Domestic games were affected by revenue delays, and international games showed a recovery trend: 1Q24 online game revenue was 48.1 billion yuan, down 0.4% year on year, higher than Bloomberg's agreed forecast of 47.3 billion yuan. Among them, domestic market revenue was 34.5 billion yuan (yoy -2%, qoq +28%), higher than Bloomberg's agreed forecast of 33.6 billion yuan, and international market revenue of 13.6 billion yuan (yoy +3%, qoq -2%), which is basically in line with Bloomberg's agreed estimate of 13.6 billion yuan.

Ad revenue was higher than market expectations, and demand for video accounts continued to grow: 1Q24 ad revenue of 26.5 billion yuan (yoy +26%), higher than Bloomberg's agreed estimate of $24.8 billion. Revenue growth was driven by growth in WeChat video accounts, applets, public accounts, and search, mainly due to increased user engagement and the continuous upgrading of A1-driven advertising technology platforms. With the exception of the automotive industry, advertising spending increased in all major industries, with significant increases in advertising spending in the gaming, internet services, and consumer goods industries.

The fintech business continued to grow, and financial management and cloud services grew strongly: 1Q24 fintech and corporate services revenue of $52.3 billion (yoy +7%, qoq -4%), lower than Bloomberg's agreed estimate of $55.1 billion. Revenue from fintech services grew at a single-digit percentage year over year, mainly due to a slowdown in offline consumer spending growth and a decrease in withdrawal revenue, while revenue from financial management services grew strongly. The revenue of the enterprise service business achieved a year-on-year growth rate of about ten points due to the increase in cloud service revenue and technical service fees for video account merchants.
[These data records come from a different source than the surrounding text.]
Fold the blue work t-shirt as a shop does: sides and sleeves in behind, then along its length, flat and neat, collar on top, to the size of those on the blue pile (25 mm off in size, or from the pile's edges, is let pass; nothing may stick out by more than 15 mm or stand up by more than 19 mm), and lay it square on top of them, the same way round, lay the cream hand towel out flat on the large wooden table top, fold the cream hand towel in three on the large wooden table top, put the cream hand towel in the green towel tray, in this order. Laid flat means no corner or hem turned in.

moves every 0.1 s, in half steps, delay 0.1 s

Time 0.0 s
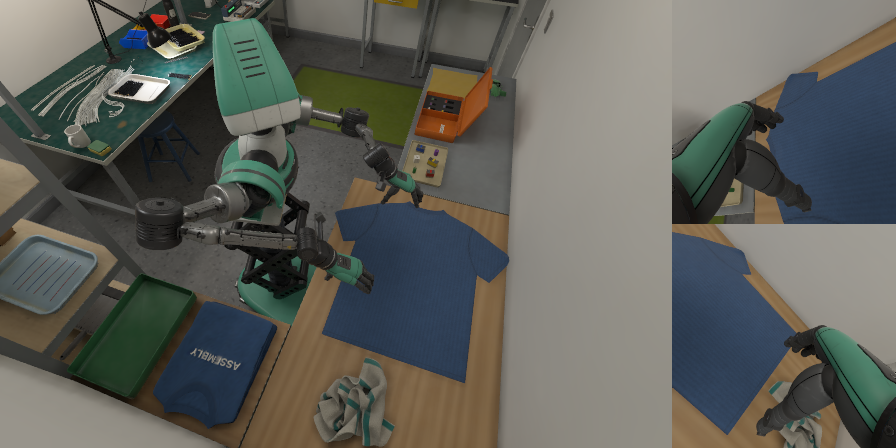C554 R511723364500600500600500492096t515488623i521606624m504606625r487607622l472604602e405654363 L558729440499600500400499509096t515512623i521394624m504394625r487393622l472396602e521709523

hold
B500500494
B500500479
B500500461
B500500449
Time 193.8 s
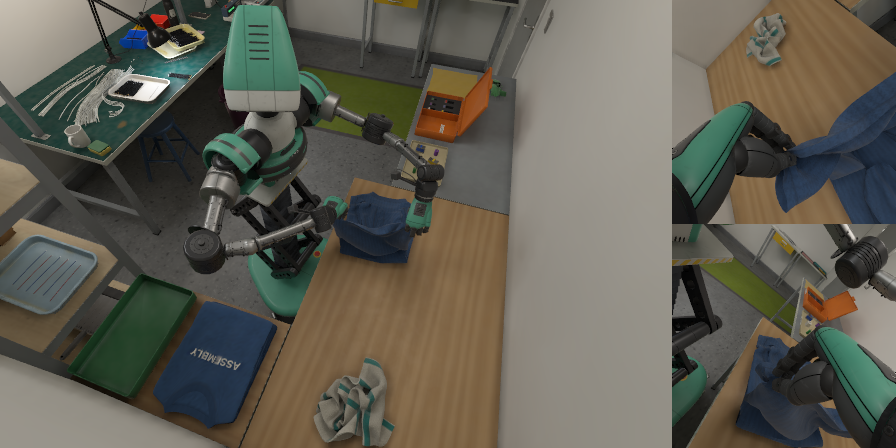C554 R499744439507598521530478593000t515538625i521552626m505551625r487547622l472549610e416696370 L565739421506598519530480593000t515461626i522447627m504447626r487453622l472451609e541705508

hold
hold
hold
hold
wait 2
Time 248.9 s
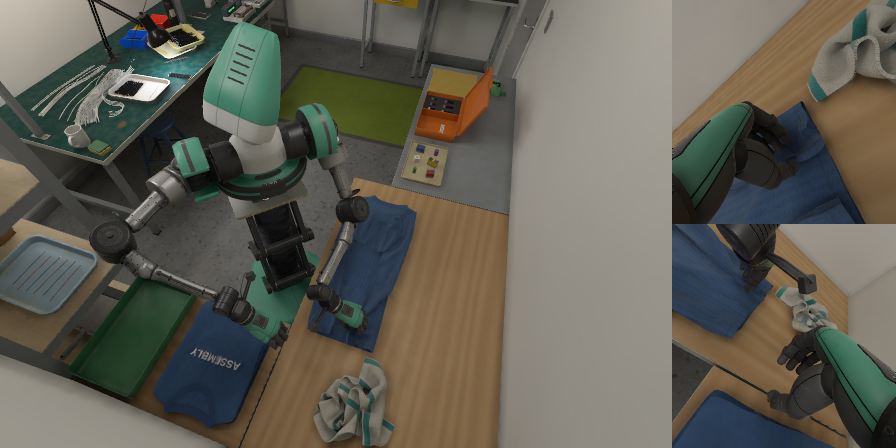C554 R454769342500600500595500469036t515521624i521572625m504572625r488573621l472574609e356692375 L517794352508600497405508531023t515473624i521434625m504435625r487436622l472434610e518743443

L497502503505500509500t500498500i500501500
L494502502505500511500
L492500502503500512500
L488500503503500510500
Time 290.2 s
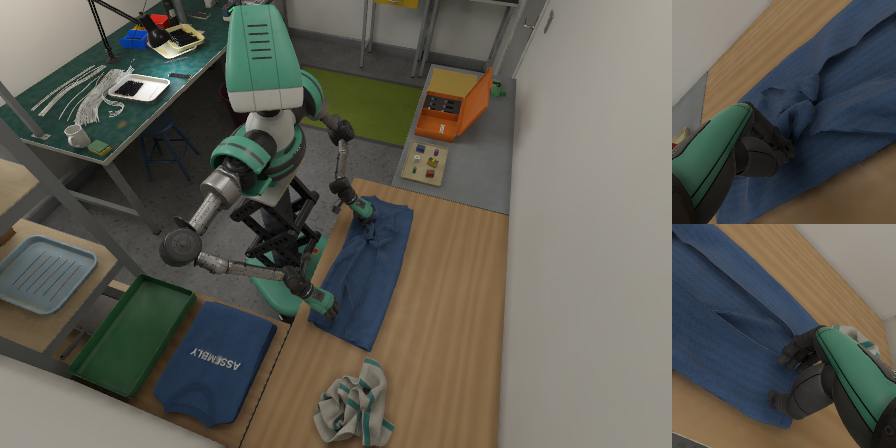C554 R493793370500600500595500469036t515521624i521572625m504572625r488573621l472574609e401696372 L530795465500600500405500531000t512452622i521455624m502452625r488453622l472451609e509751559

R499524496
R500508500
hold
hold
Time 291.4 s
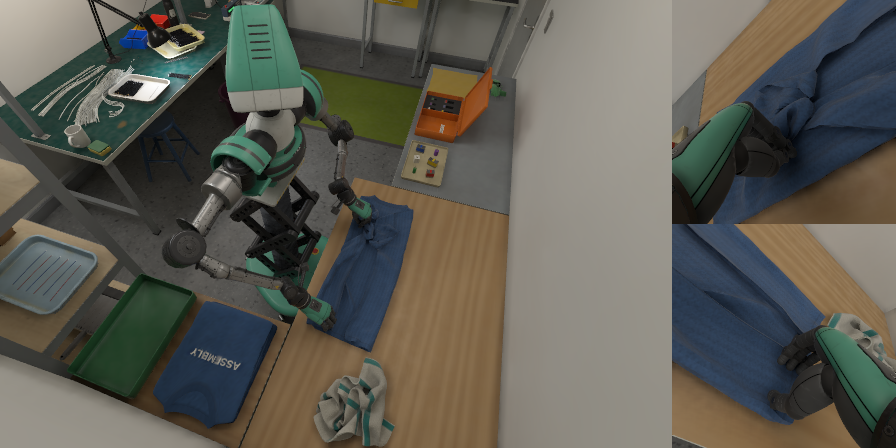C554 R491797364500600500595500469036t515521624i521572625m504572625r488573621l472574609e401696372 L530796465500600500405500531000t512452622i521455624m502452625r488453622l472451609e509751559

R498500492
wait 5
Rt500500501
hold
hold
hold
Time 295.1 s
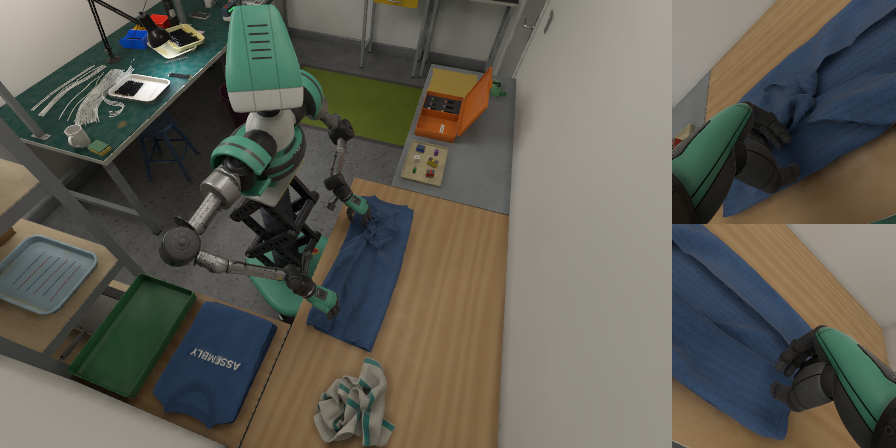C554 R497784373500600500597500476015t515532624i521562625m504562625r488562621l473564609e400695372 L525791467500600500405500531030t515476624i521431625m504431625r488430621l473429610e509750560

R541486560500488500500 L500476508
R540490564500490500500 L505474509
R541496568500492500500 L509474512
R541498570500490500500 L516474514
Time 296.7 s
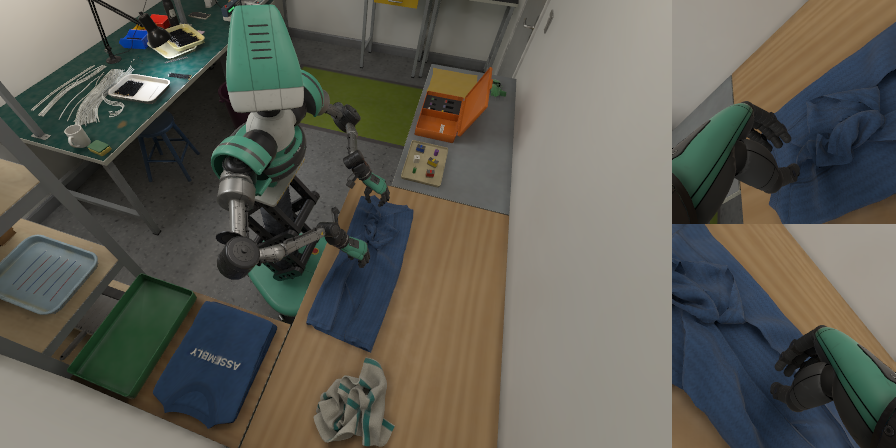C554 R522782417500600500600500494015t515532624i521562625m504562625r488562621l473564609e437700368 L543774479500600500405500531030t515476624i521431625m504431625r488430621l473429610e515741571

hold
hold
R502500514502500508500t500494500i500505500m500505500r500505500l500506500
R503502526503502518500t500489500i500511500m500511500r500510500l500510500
Advertising business and value-added services led to an increase in overall gross margin: The overall gross margin in 1Q24 was 52.58% (YoY+7pct, qoq+3pct). The positive increase in gross margin was due to rapid growth in high-margin revenue sources. Sales expenses for the quarter were 7.5 billion yuan, up 7% year on year, management expenses were 24.8 billion yuan, up 1% year on year, down 9% month on month, and management expense ratio decreased 0.9 pct year on year.

Profit forecast and investment rating: The increase in the company's gross margin exceeded expectations. We adjusted the adjusted net profit for 2024-2026 from $1850/2104/2393 billion to $1932/2357/266.3 billion, corresponding to 2024-2026 PE of 18/15/13 times (HKD/RMB = 0.93, May 17, 2024). The company still has solid business barriers and a strong ecosystem. Overall business revenue such as video accounts, applets, and fintech continues to grow, so we maintain the company's “buy” rating.

Risk warning: Policy and regulatory risk; operating data lower than expected; monetization pace lower than expected.

The translation is provided by third-party software.